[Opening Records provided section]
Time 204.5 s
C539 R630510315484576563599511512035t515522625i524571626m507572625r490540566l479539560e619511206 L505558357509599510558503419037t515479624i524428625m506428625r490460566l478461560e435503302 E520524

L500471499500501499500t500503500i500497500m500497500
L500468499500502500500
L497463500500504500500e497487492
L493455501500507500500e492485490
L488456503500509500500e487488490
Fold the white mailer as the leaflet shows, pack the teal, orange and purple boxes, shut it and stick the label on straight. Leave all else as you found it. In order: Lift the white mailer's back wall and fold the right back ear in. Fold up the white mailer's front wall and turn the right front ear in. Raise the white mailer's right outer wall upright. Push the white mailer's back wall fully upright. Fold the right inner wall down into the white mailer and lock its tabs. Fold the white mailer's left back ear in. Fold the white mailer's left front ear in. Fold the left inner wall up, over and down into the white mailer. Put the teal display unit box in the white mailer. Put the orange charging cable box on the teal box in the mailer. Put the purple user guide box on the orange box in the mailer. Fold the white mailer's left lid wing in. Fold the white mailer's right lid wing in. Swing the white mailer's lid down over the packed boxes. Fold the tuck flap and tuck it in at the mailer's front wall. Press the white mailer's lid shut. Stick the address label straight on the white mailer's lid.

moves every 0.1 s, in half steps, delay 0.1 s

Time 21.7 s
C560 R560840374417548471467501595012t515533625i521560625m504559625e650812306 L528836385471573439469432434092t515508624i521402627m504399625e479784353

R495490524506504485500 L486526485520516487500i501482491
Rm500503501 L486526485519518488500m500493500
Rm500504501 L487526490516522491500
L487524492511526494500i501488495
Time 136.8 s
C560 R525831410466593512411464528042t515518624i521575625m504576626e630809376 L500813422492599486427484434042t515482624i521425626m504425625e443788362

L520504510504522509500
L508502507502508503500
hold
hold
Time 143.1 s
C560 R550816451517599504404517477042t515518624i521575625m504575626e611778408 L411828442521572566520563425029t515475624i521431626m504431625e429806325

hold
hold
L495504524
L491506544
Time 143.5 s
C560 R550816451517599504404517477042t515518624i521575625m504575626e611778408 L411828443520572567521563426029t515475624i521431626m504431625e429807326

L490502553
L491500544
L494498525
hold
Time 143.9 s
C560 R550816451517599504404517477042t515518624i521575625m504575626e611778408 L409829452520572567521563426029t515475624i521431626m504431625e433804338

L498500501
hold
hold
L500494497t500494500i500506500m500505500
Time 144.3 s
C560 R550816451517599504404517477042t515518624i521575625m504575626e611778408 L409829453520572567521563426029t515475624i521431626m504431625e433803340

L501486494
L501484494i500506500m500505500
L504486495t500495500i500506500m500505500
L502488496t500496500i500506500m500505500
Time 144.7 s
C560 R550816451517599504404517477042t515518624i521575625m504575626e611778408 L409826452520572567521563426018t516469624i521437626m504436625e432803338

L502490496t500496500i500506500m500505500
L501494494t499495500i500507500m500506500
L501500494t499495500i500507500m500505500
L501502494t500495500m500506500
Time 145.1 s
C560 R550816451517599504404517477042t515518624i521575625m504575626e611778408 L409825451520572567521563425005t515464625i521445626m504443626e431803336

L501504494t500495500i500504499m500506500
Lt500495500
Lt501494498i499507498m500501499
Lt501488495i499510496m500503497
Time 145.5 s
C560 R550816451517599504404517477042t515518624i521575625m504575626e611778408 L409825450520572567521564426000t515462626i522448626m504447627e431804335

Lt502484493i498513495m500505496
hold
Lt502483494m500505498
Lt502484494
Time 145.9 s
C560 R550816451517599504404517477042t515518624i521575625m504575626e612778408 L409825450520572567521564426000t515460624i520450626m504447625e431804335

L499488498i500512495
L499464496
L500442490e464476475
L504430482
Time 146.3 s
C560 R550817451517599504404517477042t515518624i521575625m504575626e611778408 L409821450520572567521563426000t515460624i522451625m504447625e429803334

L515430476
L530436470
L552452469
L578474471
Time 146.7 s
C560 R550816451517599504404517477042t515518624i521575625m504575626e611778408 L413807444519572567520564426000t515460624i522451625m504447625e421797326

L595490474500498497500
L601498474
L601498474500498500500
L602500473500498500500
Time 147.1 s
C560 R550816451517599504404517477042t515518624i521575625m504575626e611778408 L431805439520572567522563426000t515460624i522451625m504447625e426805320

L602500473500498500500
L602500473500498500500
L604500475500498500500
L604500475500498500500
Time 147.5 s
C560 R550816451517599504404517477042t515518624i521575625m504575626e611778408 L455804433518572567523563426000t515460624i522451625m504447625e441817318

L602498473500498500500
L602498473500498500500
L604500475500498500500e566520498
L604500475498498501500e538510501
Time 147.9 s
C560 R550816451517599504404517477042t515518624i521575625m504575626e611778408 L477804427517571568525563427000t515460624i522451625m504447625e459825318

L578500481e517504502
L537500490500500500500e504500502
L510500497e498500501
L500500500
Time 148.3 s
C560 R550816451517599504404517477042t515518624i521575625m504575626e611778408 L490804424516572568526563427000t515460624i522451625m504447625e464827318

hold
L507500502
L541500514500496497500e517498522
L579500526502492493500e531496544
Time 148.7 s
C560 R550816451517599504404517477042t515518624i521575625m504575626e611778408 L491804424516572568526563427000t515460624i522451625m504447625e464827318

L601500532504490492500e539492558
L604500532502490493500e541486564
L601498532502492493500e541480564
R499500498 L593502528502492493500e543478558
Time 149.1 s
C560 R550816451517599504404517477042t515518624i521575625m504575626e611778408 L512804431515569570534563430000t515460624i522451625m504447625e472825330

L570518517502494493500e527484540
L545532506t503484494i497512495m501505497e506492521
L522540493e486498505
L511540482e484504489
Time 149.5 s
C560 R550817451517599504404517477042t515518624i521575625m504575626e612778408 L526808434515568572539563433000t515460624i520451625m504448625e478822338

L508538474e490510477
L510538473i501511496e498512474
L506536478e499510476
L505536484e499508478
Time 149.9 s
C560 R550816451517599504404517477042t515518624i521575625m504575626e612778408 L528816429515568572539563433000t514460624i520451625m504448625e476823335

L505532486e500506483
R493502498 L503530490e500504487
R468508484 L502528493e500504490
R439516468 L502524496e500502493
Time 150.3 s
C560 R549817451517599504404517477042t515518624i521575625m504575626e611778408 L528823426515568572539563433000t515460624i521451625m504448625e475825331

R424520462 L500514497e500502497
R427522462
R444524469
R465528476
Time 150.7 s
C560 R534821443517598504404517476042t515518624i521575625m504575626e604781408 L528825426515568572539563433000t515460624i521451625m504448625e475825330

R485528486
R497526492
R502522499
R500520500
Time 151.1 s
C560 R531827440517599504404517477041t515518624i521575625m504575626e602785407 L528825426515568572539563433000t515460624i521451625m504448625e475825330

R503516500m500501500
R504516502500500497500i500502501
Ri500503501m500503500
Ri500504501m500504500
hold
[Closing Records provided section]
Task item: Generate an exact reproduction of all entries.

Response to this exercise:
Time 204.5 s
C539 R630510315484576563599511512035t515522625i524571626m507572625r490540566l479539560e619511206 L505558357509599510558503419037t515479624i524428625m506428625r490460566l478461560e435503302 E520524

L500471499500501499500t500503500i500497500m500497500
L500468499500502500500
L497463500500504500500e497487492
L493455501500507500500e492485490
L488456503500509500500e487488490
Fold the white mailer as the leaflet shows, pack the teal, orange and purple boxes, shut it and stick the label on straight. Leave all else as you found it. In order: Lift the white mailer's back wall and fold the right back ear in. Fold up the white mailer's front wall and turn the right front ear in. Raise the white mailer's right outer wall upright. Push the white mailer's back wall fully upright. Fold the right inner wall down into the white mailer and lock its tabs. Fold the white mailer's left back ear in. Fold the white mailer's left front ear in. Fold the left inner wall up, over and down into the white mailer. Put the teal display unit box in the white mailer. Put the orange charging cable box on the teal box in the mailer. Put the purple user guide box on the orange box in the mailer. Fold the white mailer's left lid wing in. Fold the white mailer's right lid wing in. Swing the white mailer's lid down over the packed boxes. Fold the tuck flap and tuck it in at the mailer's front wall. Press the white mailer's lid shut. Stick the address label straight on the white mailer's lid.

moves every 0.1 s, in half steps, delay 0.1 s

Time 21.7 s
C560 R560840374417548471467501595012t515533625i521560625m504559625e650812306 L528836385471573439469432434092t515508624i521402627m504399625e479784353

R495490524506504485500 L486526485520516487500i501482491
Rm500503501 L486526485519518488500m500493500
Rm500504501 L487526490516522491500
L487524492511526494500i501488495
Time 136.8 s
C560 R525831410466593512411464528042t515518624i521575625m504576626e630809376 L500813422492599486427484434042t515482624i521425626m504425625e443788362

L520504510504522509500
L508502507502508503500
hold
hold
Time 143.1 s
C560 R550816451517599504404517477042t515518624i521575625m504575626e611778408 L411828442521572566520563425029t515475624i521431626m504431625e429806325

hold
hold
L495504524
L491506544
Time 143.5 s
C560 R550816451517599504404517477042t515518624i521575625m504575626e611778408 L411828443520572567521563426029t515475624i521431626m504431625e429807326

L490502553
L491500544
L494498525
hold
Time 143.9 s
C560 R550816451517599504404517477042t515518624i521575625m504575626e611778408 L409829452520572567521563426029t515475624i521431626m504431625e433804338

L498500501
hold
hold
L500494497t500494500i500506500m500505500
Time 144.3 s
C560 R550816451517599504404517477042t515518624i521575625m504575626e611778408 L409829453520572567521563426029t515475624i521431626m504431625e433803340

L501486494
L501484494i500506500m500505500
L504486495t500495500i500506500m500505500
L502488496t500496500i500506500m500505500
Time 144.7 s
C560 R550816451517599504404517477042t515518624i521575625m504575626e611778408 L409826452520572567521563426018t516469624i521437626m504436625e432803338

L502490496t500496500i500506500m500505500
L501494494t499495500i500507500m500506500
L501500494t499495500i500507500m500505500
L501502494t500495500m500506500
Time 145.1 s
C560 R550816451517599504404517477042t515518624i521575625m504575626e611778408 L409825451520572567521563425005t515464625i521445626m504443626e431803336

L501504494t500495500i500504499m500506500
Lt500495500
Lt501494498i499507498m500501499
Lt501488495i499510496m500503497
Time 145.5 s
C560 R550816451517599504404517477042t515518624i521575625m504575626e611778408 L409825450520572567521564426000t515462626i522448626m504447627e431804335

Lt502484493i498513495m500505496
hold
Lt502483494m500505498
Lt502484494
Time 145.9 s
C560 R550816451517599504404517477042t515518624i521575625m504575626e612778408 L409825450520572567521564426000t515460624i520450626m504447625e431804335

L499488498i500512495
L499464496
L500442490e464476475
L504430482
Time 146.3 s
C560 R550817451517599504404517477042t515518624i521575625m504575626e611778408 L409821450520572567521563426000t515460624i522451625m504447625e429803334

L515430476
L530436470
L552452469
L578474471
Time 146.7 s
C560 R550816451517599504404517477042t515518624i521575625m504575626e611778408 L413807444519572567520564426000t515460624i522451625m504447625e421797326

L595490474500498497500
L601498474
L601498474500498500500
L602500473500498500500
Time 147.1 s
C560 R550816451517599504404517477042t515518624i521575625m504575626e611778408 L431805439520572567522563426000t515460624i522451625m504447625e426805320

L602500473500498500500
L602500473500498500500
L604500475500498500500
L604500475500498500500
Time 147.5 s
C560 R550816451517599504404517477042t515518624i521575625m504575626e611778408 L455804433518572567523563426000t515460624i522451625m504447625e441817318

L602498473500498500500
L602498473500498500500
L604500475500498500500e566520498
L604500475498498501500e538510501
Time 147.9 s
C560 R550816451517599504404517477042t515518624i521575625m504575626e611778408 L477804427517571568525563427000t515460624i522451625m504447625e459825318

L578500481e517504502
L537500490500500500500e504500502
L510500497e498500501
L500500500
Time 148.3 s
C560 R550816451517599504404517477042t515518624i521575625m504575626e611778408 L490804424516572568526563427000t515460624i522451625m504447625e464827318

hold
L507500502
L541500514500496497500e517498522
L579500526502492493500e531496544
Time 148.7 s
C560 R550816451517599504404517477042t515518624i521575625m504575626e611778408 L491804424516572568526563427000t515460624i522451625m504447625e464827318

L601500532504490492500e539492558
L604500532502490493500e541486564
L601498532502492493500e541480564
R499500498 L593502528502492493500e543478558
Time 149.1 s
C560 R550816451517599504404517477042t515518624i521575625m504575626e611778408 L512804431515569570534563430000t515460624i522451625m504447625e472825330

L570518517502494493500e527484540
L545532506t503484494i497512495m501505497e506492521
L522540493e486498505
L511540482e484504489
Time 149.5 s
C560 R550817451517599504404517477042t515518624i521575625m504575626e612778408 L526808434515568572539563433000t515460624i520451625m504448625e478822338

L508538474e490510477
L510538473i501511496e498512474
L506536478e499510476
L505536484e499508478
Time 149.9 s
C560 R550816451517599504404517477042t515518624i521575625m504575626e612778408 L528816429515568572539563433000t514460624i520451625m504448625e476823335

L505532486e500506483
R493502498 L503530490e500504487
R468508484 L502528493e500504490
R439516468 L502524496e500502493
Time 150.3 s
C560 R549817451517599504404517477042t515518624i521575625m504575626e611778408 L528823426515568572539563433000t515460624i521451625m504448625e475825331

R424520462 L500514497e500502497
R427522462
R444524469
R465528476
Time 150.7 s
C560 R534821443517598504404517476042t515518624i521575625m504575626e604781408 L528825426515568572539563433000t515460624i521451625m504448625e475825330

R485528486
R497526492
R502522499
R500520500
Time 151.1 s
C560 R531827440517599504404517477041t515518624i521575625m504575626e602785407 L528825426515568572539563433000t515460624i521451625m504448625e475825330

R503516500m500501500
R504516502500500497500i500502501
Ri500503501m500503500
Ri500504501m500504500
hold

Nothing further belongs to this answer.